According to Hollywood Be Thy Name, the 1993 memoir of Jack Warner, Jr., and Cass Warner Sperling, character actor William Demarest claimed that Sam Warner was murdered by his own brothers. This allegation, leveled in 1977, was never corroborated, and Demarest's reliability was questioned because of his long dependence on alcohol; the last time that Sam would meet with his entire family was at his parents' wedding anniversary in 1926.

Crowds of movie stars gathered at the Bresse Brothers funeral parlor to attend Warner's funeral. A private memorial service was then held in the Warner Bros. studio on October 9, 1927. He is interred in the Warner family mausoleum at Home of Peace Cemetery in East Los Angeles, California.

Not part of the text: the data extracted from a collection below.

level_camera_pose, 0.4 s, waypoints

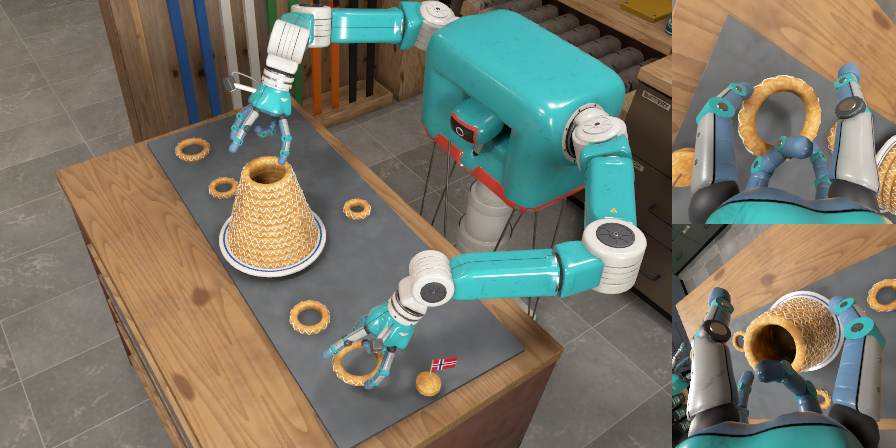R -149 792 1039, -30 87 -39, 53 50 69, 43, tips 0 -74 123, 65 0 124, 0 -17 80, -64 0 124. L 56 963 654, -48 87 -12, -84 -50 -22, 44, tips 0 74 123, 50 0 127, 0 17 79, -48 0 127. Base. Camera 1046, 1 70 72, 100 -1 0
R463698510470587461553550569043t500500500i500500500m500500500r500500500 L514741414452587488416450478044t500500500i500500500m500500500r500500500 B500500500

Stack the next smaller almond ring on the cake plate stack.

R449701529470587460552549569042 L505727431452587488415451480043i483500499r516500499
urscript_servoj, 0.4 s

As the family grieved over Warner's sudden death, the success of The Jazz Singer helped establish Warner Bros. as a major studio. While Warner Bros. invested only $500,000 in the film, the studio reaped $3 million in profits. Hollywood's five major studios, which controlled most of the nation's movie theaters, initially attempted to block the growth of "talking pictures". In the face of such organized opposition, Warner Bros. produced twelve "talkies" in 1928 alone. The following year, the newly formed Academy of Motion Pictures Arts and Sciences recognized Warner Bros. for "revolutionizing the industry with sound".

== Legacy ==
For his contribution to the motion picture industry, Sam Warner has a star on the Hollywood Walk of Fame at 6201 Hollywood Boulevard.

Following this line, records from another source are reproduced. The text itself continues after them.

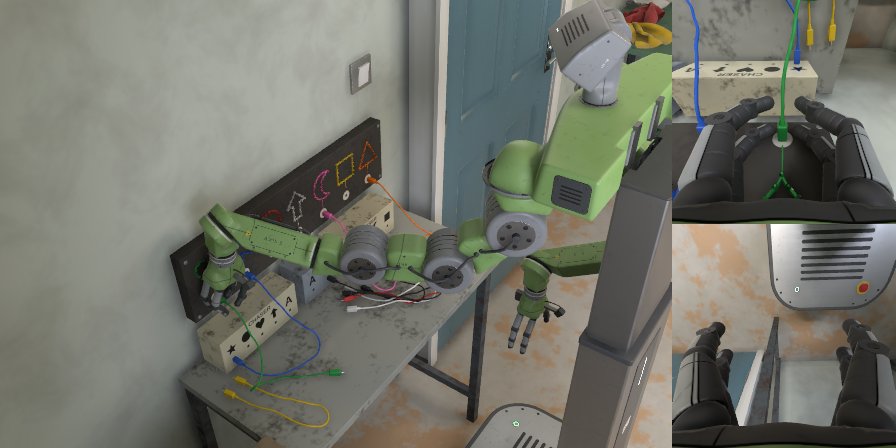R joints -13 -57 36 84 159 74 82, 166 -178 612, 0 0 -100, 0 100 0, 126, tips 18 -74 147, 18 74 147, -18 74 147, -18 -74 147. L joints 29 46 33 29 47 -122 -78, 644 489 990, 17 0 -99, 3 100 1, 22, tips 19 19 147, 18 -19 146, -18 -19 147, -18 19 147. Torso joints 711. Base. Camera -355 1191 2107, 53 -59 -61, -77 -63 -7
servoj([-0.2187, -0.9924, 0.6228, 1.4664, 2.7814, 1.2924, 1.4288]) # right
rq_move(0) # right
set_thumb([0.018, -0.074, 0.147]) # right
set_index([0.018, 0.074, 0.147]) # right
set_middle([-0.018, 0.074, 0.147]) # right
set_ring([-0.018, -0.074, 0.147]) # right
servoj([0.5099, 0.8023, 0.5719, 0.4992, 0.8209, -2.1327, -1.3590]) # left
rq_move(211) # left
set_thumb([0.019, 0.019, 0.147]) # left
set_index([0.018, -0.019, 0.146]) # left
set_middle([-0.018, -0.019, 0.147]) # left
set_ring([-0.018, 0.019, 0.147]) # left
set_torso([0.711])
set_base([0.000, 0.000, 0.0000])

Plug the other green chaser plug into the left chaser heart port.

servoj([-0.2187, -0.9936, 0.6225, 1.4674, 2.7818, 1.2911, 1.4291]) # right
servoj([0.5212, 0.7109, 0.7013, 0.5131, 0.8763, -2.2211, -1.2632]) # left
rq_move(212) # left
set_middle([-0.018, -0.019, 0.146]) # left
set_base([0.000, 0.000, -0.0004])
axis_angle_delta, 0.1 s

A gymnasium was donated by the Warner Brothers family to the Hebrew Orphan Asylum (HOA) of the City of New York on September 30, 1928, in memory of Sam L. Warner and Milton Warner. The HOA was located between 136th to 138th street, fronting Amsterdam Ave, in Hamilton Heights. The HOA was in operation on that site from 1884 to 1941. The buildings were then leased from the City - to the City College of New York (CCNY), in collaboration with the War Department, as a dormitory for returning veterans. The former Main Building was named "Army Hall" and the former Reception House was named "Finley Hall," Warner Gym kept its name. In 1952, the Board of Education built P.S. 192 as a connection to Warner Gym. CCNY traded the HOA property for a public park known as Jasper Oval (on Convent Ave), moving out in 1955. The HOA buildings, with the exception of Warner Gym, were demolished in 1956 to make way for the Jacob H. Schiff Park. Warner Gym can still be seen on 138th Street, close to Hamilton Place. An entrance vestibule just inside the side gate has a memorial stone from the Warner Family.